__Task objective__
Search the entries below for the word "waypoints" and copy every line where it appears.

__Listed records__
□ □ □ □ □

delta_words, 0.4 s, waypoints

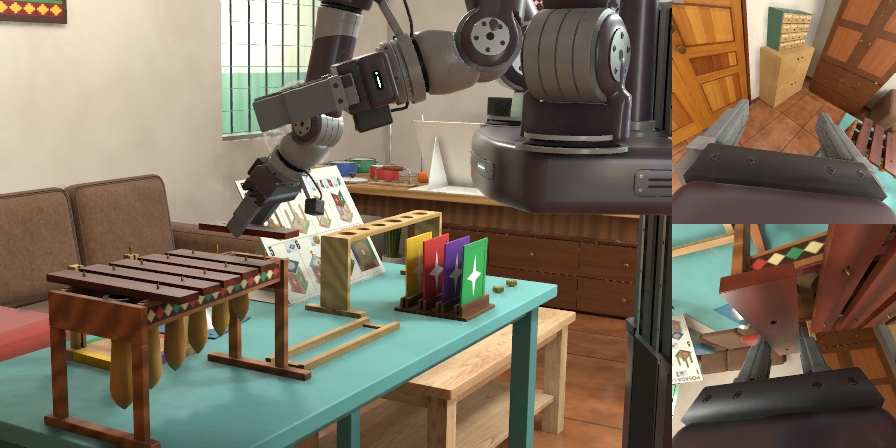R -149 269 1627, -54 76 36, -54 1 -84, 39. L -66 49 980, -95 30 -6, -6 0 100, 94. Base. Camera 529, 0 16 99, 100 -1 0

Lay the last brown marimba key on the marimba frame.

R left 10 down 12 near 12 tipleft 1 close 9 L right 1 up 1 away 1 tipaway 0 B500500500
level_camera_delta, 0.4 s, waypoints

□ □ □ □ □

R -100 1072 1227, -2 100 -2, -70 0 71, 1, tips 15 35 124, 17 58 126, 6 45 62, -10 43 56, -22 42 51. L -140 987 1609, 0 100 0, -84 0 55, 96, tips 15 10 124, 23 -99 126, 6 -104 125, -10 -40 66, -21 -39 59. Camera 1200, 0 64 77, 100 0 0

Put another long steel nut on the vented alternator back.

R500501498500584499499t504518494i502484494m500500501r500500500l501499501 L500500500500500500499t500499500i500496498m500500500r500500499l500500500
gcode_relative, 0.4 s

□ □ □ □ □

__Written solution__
delta_words, 0.4 s, waypoints
level_camera_delta, 0.4 s, waypoints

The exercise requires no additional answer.